She said she’d give me a few weeks to mull it over, and call back.
So, let me ask you: if you could choose, would you rather read a short story collection or, hmmm, let’s call it “creative non-fiction,” set in Nicaragua in the early 1980s, during the contra war, told from the perspective of an American child living in Managua, whose parents are peaceworkers? In other words, would you rather read what could have happened, or what really did? Be honest.
Here is the other thing my agent said (to paraphrase): You are meant to be writing, this is what you’re supposed to do.
It’s a tough thing for me to believe, sometimes. I know the work that will be involved, maybe. But I also know I could write what she’s suggesting. I could do it. And it wouldn’t have to mean giving up on the collection of stories, because the two would be quite different beasts.
The real problem is that contemplating taking on this project would be like moving that couch. What awaits beneath? Do I really want to know? And the things I’d choose to purge or to arrange on the shelf: are they even mine, or do they belong to too many other people, too?

Good Old Crumbs

To summarize our weekend: rain, putter, party, mojito, party, mojito, party, slumber, wake, drive, bridal shower, munch, drive, coffee coffee coffee! mud! laundry! piles!
Yesterday evening, Kevin and I engaged in how-much-tidying-can-you-squeeze-into-fifteen-minutes-honey? And managed to dislodge a few crumbs, if not the bulk of the disorder accrued over days upon days of general household living. A place for everything and everything in its place: fundamentally, I’ve got that down. In practice, however, I am accomodating more and more the notion that layers, spills and dirty dishes add character.
In stroller news: friends have gifted us a replacement, and I’ve stopped creeping ebay and kijiji in a vain effort to find our old one. I want such losses to make me better; or at the very least not to make me bitter. Bitterness is such a self-disfiguring emotion. Life is loaded with hardships to overcome, and this weighs very lightly on such scales. So, better not bitter, better not bitter, better not bitter. Onward.
Supper plot: green pasta (arugula, sunflower seeds, olive oil, garlic, and fresh basil ground together into a pesto-ish paste over whole wheat pasta; add-your-own parmesan), and a side dish of tofu stir-fried with green garlic and asparagus and tamari sauce. To be continued …

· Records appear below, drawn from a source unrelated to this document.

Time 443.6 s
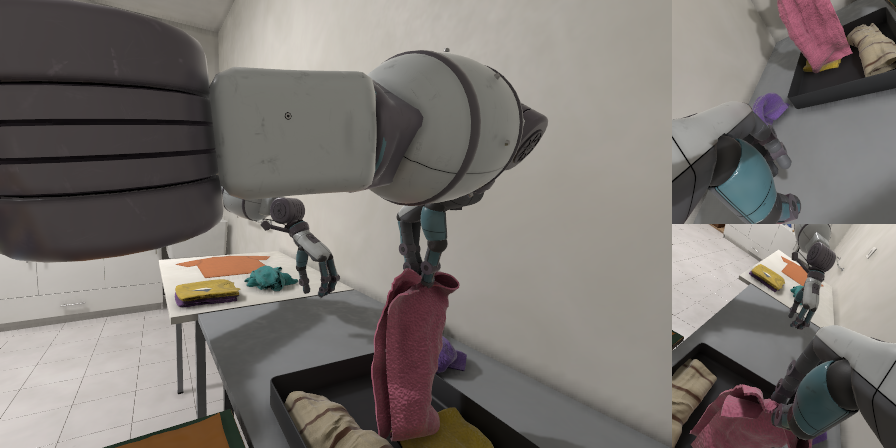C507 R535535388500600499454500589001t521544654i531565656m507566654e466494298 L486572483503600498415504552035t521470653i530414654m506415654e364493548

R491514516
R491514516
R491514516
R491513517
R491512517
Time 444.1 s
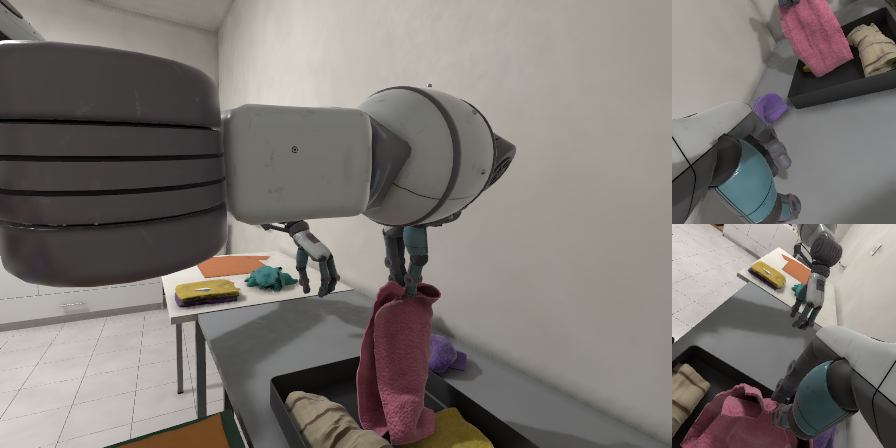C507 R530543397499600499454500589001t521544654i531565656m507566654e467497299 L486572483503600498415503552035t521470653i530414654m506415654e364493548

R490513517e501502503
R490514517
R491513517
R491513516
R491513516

Laundry Line Dilemma; Little Swimmers

It’s a beautiful sunny day in a week that calls for rain, so naturally I’m throwing the clothes onto the line, when I turn around and say … hmmm, that looks kinda counter-productive. Today’s construction innovation involves great plumes of black smoke wafting from the half-filled pit.

On another subject altogether, last night Mama treated the kids to delectable and questionable and surprisingly expensive ice-cream sandwiches to celebrate the end of this session of swim lessons; everyone passed, hurrah. The sandwiches sent the older children into some kind of fugue state of angelic behaviour, while having the opposite effect on Captain CJ, who literally lost his mind. I love the frantic treat-stuffing look in his eyes, below.

Cleaning Up

I’m currently employing a method of housecleaning that some of you may be familiar with. I call it “Wow It Looks Gross in Here,” and it has such sub-categories as “Was Someone Eating Something Crumbly in This Room?” and “How Much Water Actually Stayed in the Tub?” and “Oh No Not the Dress-Up Clothes.” Among others I enjoyed thinking up whilst vacuuming after supper tonight.

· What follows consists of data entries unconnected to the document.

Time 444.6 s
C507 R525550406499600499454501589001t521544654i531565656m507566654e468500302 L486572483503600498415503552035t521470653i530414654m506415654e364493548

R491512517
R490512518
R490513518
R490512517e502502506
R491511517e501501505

Has Anyone Ever Seen the Tooth Fairy, Mom?

Chores. Daily. Update. Albus and Fooey set the table together … but that was as far as it got tonight. Albus straightaway started throwing-up after dinner, Apple-Apple was too engrossed in her book (an odd little story called A Christmas Memory by Truman Capote that involved a seven-year-old boy drinking whiskey with a senile distant cousin … from the school library, and I only skimmed it afterwards with curiosity when I noticed who the author was, and then wondered hmm, what did she get out of this?). Anyway, what with the sickness and the husband trying to get out the door for his hockey pool, I did the rest of the chores in our lovely new red chore box. With the exception of the laundry which I’m leaving for Kevin, assuming he notices the basket when he comes home later. Just realized it must have been exactly five weeks ago that he smashed his kneecap.
I’m feeling a little queasy. Who will be the next family member throwing up? These things never seem to stop at one. Well, we’re already at two, now. Only four more to go!
This post does not fit in with my new daily theme mandate. I’ll have to add a category called Should-Be-In-Bed-Ramblings.
But I wanted to post those photos. Apple-Apple lost her first tooth today–at school, no less. It awaits beneath her pillow in a yellow box from the school office, with an accompanying letter describing how it fell out: “This is the first tooth I lost, I hope you like it!” She’s been restlessly rolling around, waiting for the fairy’s arrival.
CJ climbed onto the stool in front of the bathroom sink tonight and insisted on brushing his own tooth. He even knew to swish the brush under the water to rinse it off, except he couldn’t quite reach. It’s a good thing they make one-year-olds insanely cute because right after this photo was taken he dashed off to the living-room and unloaded the clean laundry basket in less time than it takes to tell the story.
Fooey kept trying to get into CJ’s photo, so I took one of her: “Put CJ in it too,” she instructed, but he was moving too fast. I’m pretty sure that’s a clean sock he’s holding as he rushes off.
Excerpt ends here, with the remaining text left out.